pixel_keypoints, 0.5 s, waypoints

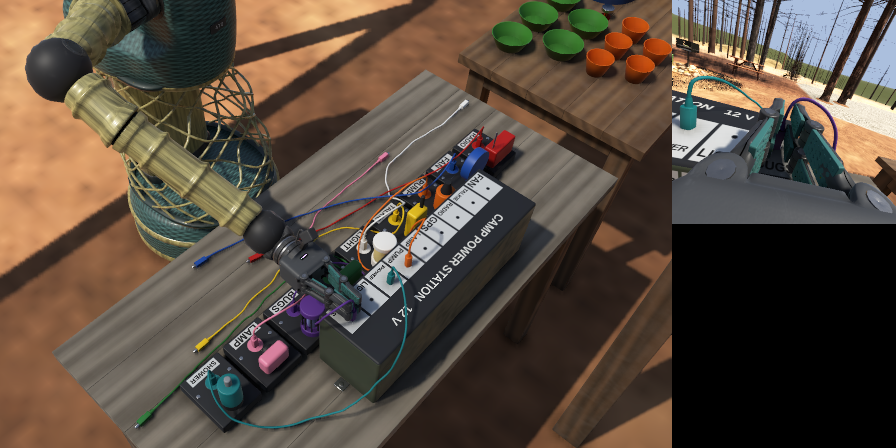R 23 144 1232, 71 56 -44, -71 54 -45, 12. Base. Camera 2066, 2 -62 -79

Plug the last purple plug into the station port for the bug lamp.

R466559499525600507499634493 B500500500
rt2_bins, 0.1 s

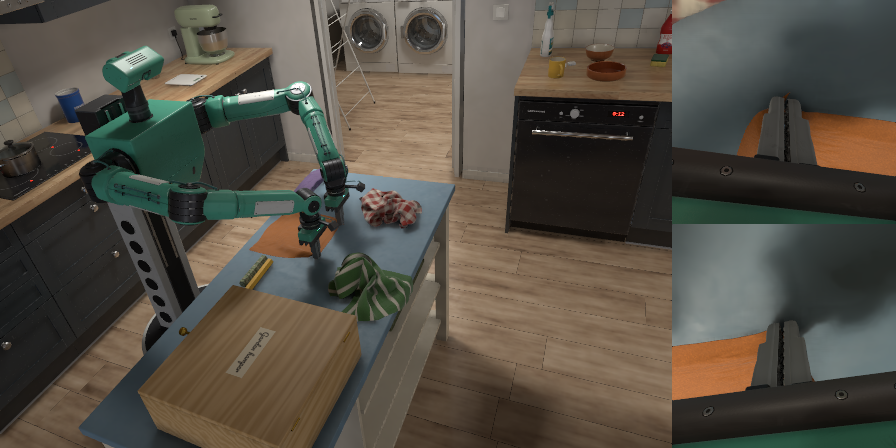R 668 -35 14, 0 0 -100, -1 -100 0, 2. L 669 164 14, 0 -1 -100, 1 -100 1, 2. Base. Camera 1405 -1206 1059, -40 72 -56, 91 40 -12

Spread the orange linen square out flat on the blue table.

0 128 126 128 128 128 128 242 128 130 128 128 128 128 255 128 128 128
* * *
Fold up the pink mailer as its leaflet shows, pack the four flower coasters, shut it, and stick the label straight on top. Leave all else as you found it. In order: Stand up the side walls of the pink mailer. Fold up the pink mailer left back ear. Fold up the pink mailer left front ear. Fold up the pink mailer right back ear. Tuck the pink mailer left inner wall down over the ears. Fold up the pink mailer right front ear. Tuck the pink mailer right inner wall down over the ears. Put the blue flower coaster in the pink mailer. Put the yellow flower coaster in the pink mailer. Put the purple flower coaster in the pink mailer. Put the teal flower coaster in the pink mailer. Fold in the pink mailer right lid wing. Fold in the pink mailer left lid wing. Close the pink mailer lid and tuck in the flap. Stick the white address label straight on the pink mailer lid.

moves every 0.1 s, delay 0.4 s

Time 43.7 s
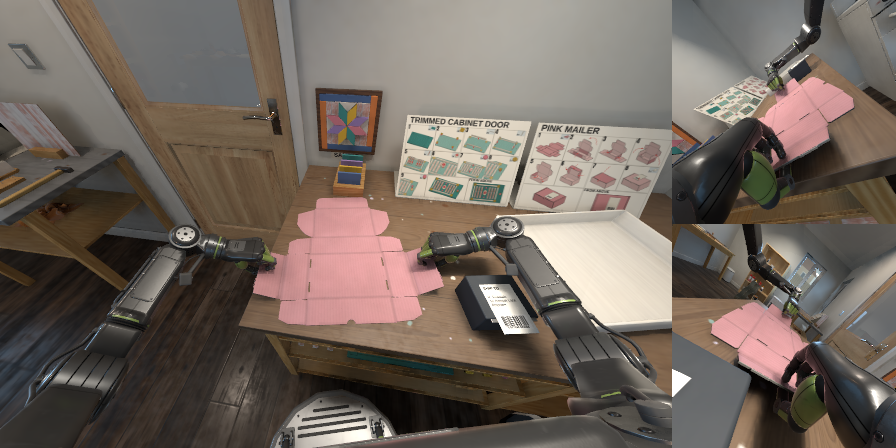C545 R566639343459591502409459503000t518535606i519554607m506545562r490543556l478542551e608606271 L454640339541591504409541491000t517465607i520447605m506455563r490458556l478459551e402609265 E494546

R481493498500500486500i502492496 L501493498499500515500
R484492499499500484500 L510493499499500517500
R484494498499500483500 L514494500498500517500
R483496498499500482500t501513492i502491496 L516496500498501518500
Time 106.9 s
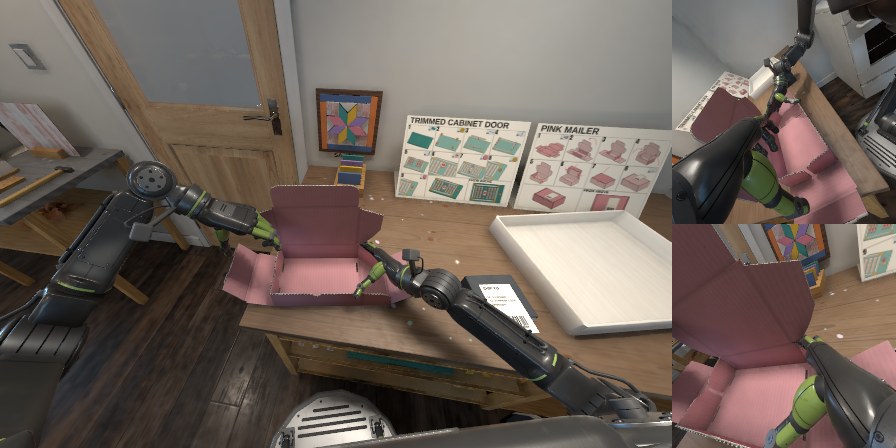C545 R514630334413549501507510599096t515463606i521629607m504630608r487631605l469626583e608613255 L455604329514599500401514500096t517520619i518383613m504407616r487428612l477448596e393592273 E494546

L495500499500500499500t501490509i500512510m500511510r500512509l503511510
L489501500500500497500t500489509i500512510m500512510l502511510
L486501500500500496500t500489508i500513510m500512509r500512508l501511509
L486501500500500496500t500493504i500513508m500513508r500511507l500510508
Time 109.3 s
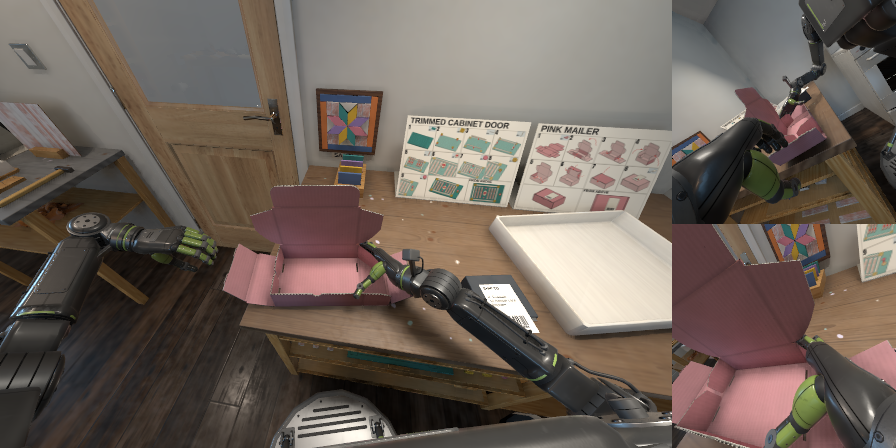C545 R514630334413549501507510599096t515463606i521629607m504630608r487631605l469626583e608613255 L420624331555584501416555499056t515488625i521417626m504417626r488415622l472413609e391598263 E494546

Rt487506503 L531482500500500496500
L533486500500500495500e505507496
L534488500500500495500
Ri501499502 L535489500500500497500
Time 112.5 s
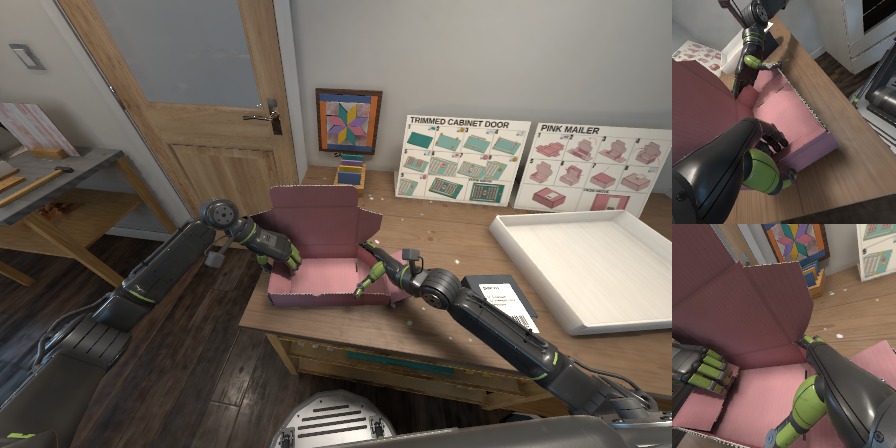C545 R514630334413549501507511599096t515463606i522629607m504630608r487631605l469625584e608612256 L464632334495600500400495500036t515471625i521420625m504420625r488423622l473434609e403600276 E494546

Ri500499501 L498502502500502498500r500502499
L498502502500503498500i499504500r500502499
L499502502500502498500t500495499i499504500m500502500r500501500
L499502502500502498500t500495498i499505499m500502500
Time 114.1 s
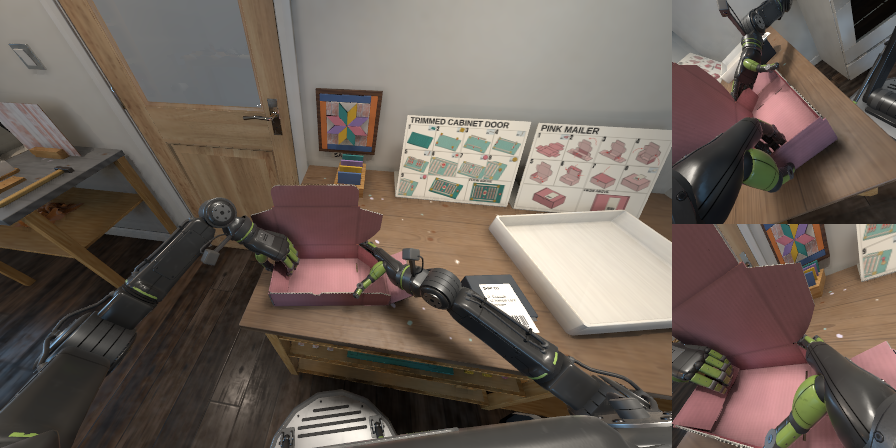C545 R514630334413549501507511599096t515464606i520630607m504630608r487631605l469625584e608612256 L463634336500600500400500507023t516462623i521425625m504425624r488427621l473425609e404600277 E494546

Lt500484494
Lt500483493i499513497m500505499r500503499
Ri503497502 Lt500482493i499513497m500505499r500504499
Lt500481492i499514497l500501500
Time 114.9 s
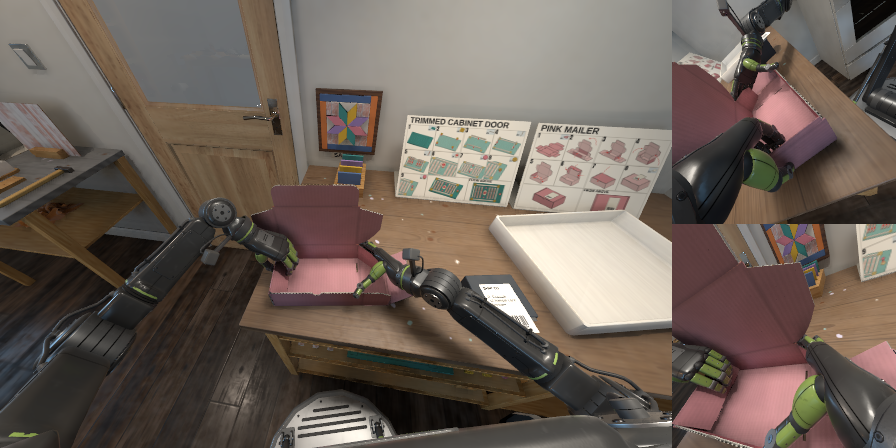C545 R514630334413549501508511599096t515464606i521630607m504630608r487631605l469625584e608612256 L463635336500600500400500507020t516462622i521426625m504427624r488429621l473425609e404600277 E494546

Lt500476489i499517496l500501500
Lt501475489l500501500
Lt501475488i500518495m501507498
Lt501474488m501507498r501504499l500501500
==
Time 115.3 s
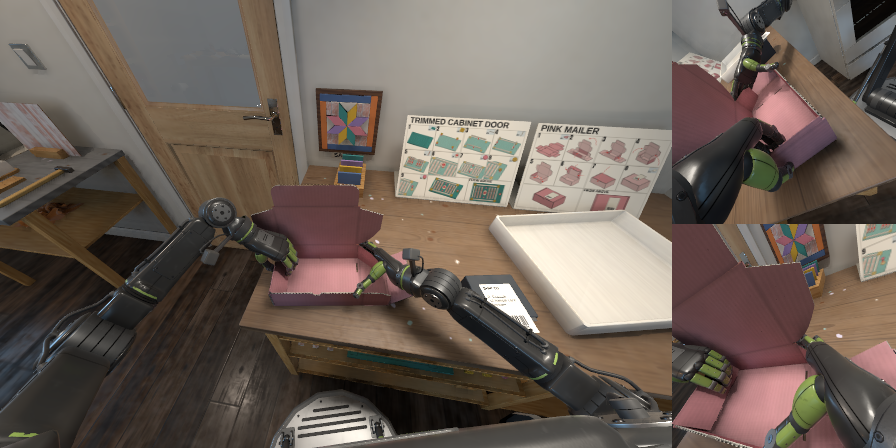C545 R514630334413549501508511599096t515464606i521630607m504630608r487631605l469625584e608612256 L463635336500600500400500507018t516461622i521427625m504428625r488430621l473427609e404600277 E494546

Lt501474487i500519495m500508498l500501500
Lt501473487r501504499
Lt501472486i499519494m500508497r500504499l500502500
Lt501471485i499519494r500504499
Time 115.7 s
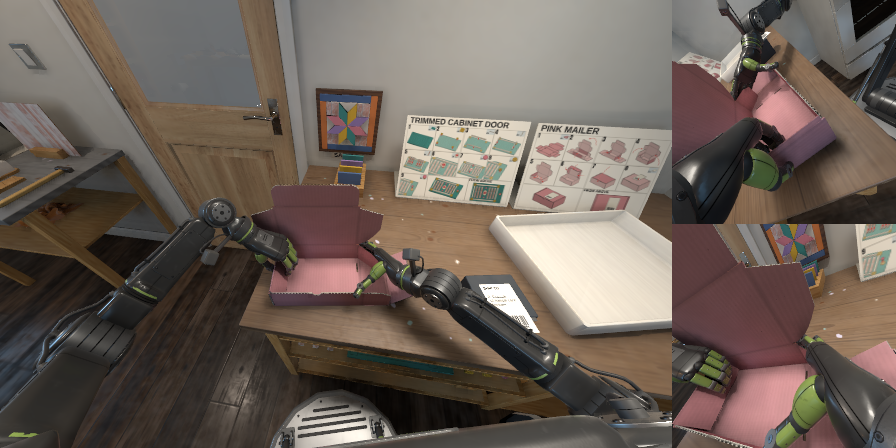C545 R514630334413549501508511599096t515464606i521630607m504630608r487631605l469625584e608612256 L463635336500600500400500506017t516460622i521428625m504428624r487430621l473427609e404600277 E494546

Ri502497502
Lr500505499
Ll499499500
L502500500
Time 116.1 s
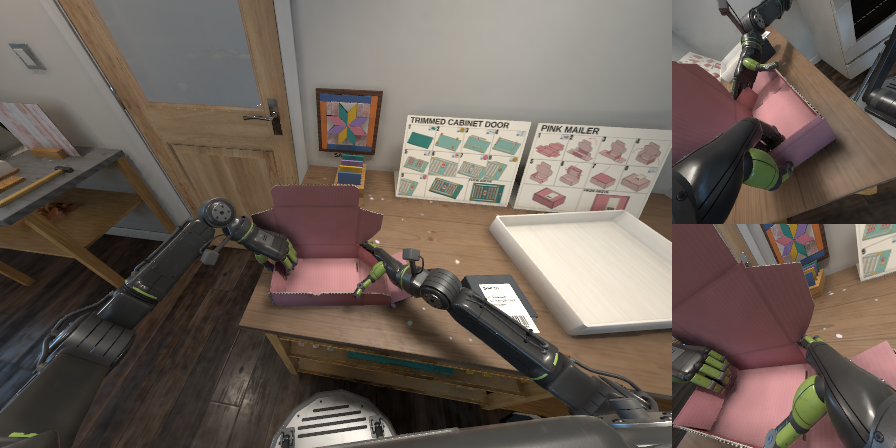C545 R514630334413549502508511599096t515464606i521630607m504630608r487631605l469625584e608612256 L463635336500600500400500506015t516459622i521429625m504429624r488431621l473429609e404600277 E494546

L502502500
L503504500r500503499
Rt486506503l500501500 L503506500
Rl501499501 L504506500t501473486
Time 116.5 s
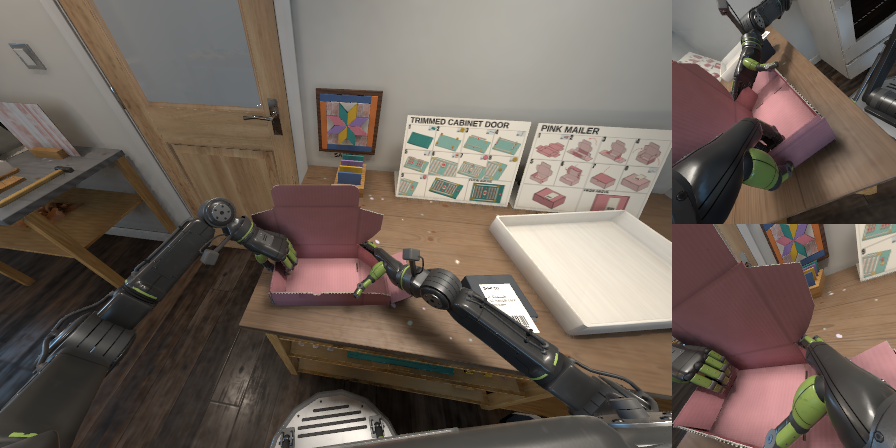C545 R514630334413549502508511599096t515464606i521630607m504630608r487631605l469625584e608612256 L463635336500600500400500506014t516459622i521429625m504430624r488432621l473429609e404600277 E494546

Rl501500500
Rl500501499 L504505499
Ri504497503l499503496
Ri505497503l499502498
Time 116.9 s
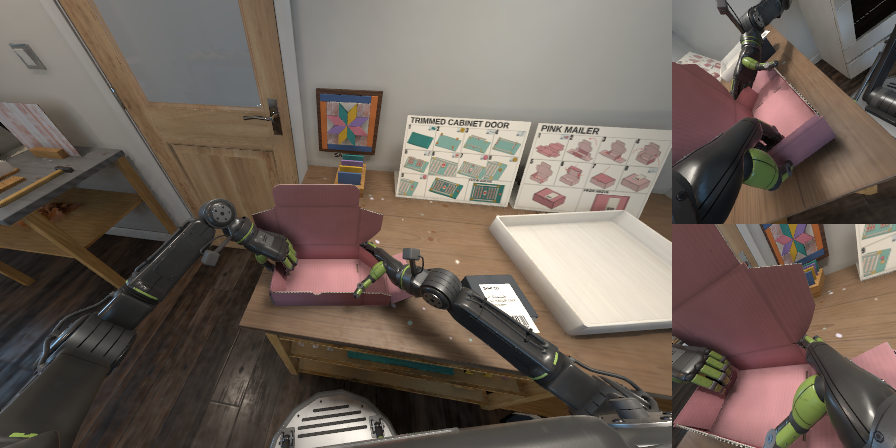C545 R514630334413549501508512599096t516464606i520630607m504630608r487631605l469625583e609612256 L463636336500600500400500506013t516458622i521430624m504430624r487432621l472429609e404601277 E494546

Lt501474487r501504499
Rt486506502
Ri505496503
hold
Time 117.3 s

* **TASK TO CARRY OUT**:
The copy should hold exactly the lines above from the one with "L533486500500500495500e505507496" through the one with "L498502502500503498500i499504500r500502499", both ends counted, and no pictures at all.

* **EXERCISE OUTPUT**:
L533486500500500495500e505507496
L534488500500500495500
Ri501499502 L535489500500500497500
Time 112.5 s
C545 R514630334413549501507511599096t515463606i522629607m504630608r487631605l469625584e608612256 L464632334495600500400495500036t515471625i521420625m504420625r488423622l473434609e403600276 E494546

Ri500499501 L498502502500502498500r500502499
L498502502500503498500i499504500r500502499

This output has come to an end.